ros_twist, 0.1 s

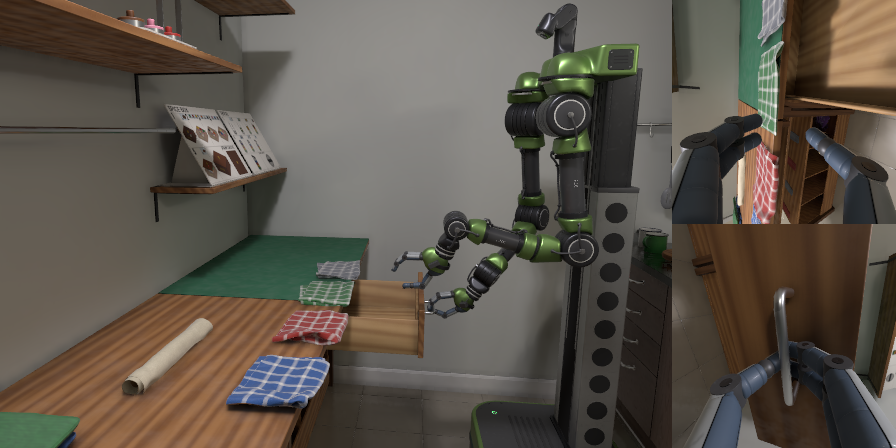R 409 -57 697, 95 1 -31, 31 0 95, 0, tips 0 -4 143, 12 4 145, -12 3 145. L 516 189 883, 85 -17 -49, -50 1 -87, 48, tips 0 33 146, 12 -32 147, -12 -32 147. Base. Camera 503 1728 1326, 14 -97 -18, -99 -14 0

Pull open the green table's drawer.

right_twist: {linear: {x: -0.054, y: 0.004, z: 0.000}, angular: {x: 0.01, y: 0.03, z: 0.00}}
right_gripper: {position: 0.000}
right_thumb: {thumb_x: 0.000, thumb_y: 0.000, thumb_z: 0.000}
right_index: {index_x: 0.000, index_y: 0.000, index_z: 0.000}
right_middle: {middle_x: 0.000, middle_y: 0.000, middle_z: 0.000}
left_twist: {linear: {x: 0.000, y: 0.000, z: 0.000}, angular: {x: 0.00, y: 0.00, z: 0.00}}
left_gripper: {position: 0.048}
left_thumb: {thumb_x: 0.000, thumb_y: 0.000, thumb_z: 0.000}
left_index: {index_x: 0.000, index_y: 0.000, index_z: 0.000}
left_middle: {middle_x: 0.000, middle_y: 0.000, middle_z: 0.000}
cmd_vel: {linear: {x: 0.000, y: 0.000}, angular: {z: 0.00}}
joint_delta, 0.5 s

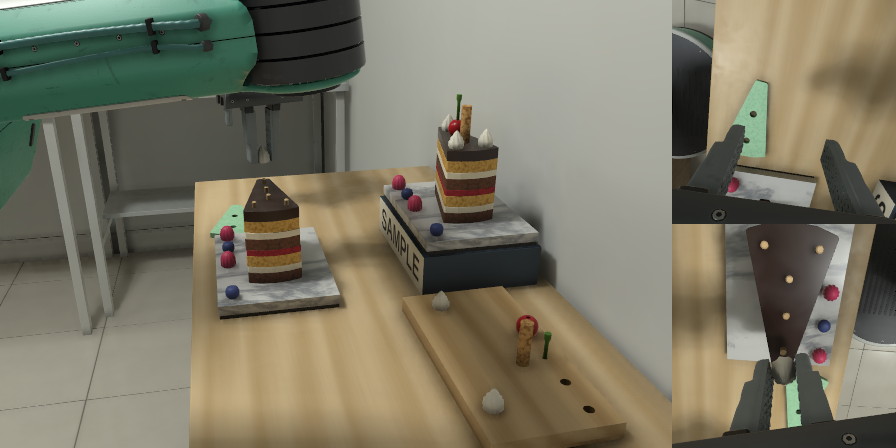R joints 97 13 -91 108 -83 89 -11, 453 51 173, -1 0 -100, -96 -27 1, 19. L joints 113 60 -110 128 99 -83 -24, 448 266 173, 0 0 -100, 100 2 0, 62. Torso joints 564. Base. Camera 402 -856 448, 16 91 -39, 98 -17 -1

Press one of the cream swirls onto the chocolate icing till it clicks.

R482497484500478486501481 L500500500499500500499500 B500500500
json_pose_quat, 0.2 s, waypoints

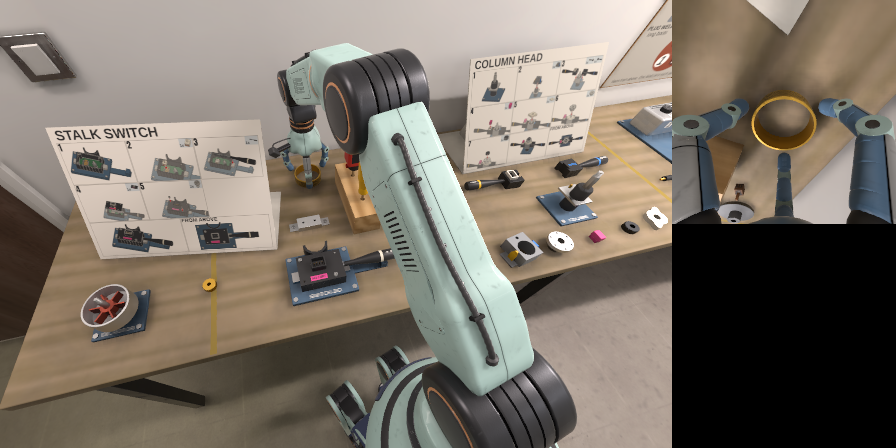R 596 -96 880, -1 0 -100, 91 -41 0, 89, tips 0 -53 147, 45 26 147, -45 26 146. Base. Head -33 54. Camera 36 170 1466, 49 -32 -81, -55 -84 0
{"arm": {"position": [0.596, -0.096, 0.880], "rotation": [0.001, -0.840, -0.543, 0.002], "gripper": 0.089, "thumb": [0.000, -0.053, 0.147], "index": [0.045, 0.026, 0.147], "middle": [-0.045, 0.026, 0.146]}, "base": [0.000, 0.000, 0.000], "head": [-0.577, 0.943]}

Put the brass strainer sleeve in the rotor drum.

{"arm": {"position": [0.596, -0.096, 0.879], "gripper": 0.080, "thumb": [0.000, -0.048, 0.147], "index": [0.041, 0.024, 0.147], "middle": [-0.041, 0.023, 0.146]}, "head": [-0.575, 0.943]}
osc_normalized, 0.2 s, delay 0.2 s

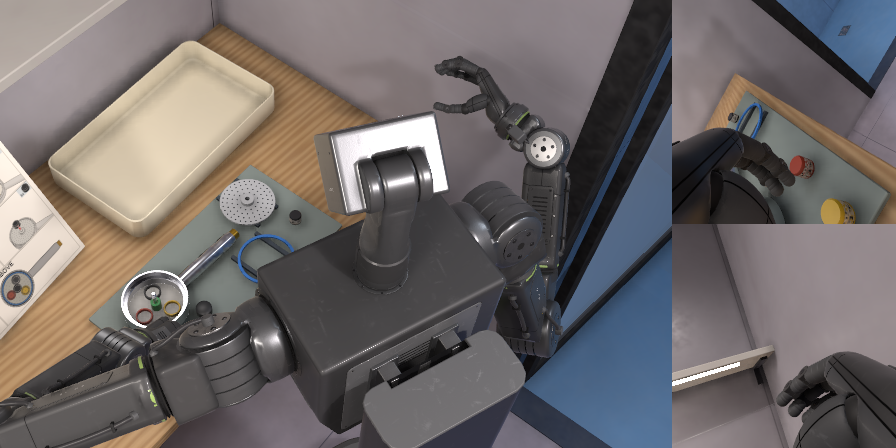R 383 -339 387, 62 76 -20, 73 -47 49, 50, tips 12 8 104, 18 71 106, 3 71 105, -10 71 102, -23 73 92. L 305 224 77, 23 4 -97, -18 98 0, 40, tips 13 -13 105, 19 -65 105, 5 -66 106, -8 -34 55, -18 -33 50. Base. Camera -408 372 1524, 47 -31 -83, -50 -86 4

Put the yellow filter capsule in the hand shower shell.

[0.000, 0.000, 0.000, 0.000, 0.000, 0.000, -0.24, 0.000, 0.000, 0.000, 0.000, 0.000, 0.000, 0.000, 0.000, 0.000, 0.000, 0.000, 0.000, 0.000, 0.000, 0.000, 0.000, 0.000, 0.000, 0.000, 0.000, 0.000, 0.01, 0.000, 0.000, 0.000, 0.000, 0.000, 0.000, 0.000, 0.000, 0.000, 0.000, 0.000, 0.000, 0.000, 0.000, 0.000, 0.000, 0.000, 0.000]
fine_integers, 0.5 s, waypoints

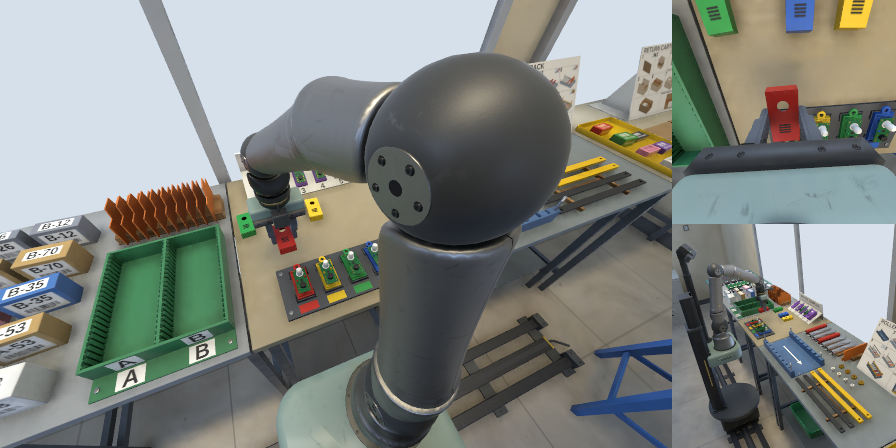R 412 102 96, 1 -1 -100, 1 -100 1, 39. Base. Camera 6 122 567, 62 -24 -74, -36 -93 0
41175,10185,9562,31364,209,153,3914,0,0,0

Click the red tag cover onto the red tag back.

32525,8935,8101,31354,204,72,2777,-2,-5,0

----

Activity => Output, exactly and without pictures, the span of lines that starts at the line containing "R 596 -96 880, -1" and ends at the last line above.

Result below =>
R 596 -96 880, -1 0 -100, 91 -41 0, 89, tips 0 -53 147, 45 26 147, -45 26 146. Base. Head -33 54. Camera 36 170 1466, 49 -32 -81, -55 -84 0
{"arm": {"position": [0.596, -0.096, 0.880], "rotation": [0.001, -0.840, -0.543, 0.002], "gripper": 0.089, "thumb": [0.000, -0.053, 0.147], "index": [0.045, 0.026, 0.147], "middle": [-0.045, 0.026, 0.146]}, "base": [0.000, 0.000, 0.000], "head": [-0.577, 0.943]}

Put the brass strainer sleeve in the rotor drum.

{"arm": {"position": [0.596, -0.096, 0.879], "gripper": 0.080, "thumb": [0.000, -0.048, 0.147], "index": [0.041, 0.024, 0.147], "middle": [-0.041, 0.023, 0.146]}, "head": [-0.575, 0.943]}
osc_normalized, 0.2 s, delay 0.2 s

R 383 -339 387, 62 76 -20, 73 -47 49, 50, tips 12 8 104, 18 71 106, 3 71 105, -10 71 102, -23 73 92. L 305 224 77, 23 4 -97, -18 98 0, 40, tips 13 -13 105, 19 -65 105, 5 -66 106, -8 -34 55, -18 -33 50. Base. Camera -408 372 1524, 47 -31 -83, -50 -86 4

Put the yellow filter capsule in the hand shower shell.

[0.000, 0.000, 0.000, 0.000, 0.000, 0.000, -0.24, 0.000, 0.000, 0.000, 0.000, 0.000, 0.000, 0.000, 0.000, 0.000, 0.000, 0.000, 0.000, 0.000, 0.000, 0.000, 0.000, 0.000, 0.000, 0.000, 0.000, 0.000, 0.01, 0.000, 0.000, 0.000, 0.000, 0.000, 0.000, 0.000, 0.000, 0.000, 0.000, 0.000, 0.000, 0.000, 0.000, 0.000, 0.000, 0.000, 0.000]
fine_integers, 0.5 s, waypoints

R 412 102 96, 1 -1 -100, 1 -100 1, 39. Base. Camera 6 122 567, 62 -24 -74, -36 -93 0
41175,10185,9562,31364,209,153,3914,0,0,0

Click the red tag cover onto the red tag back.

32525,8935,8101,31354,204,72,2777,-2,-5,0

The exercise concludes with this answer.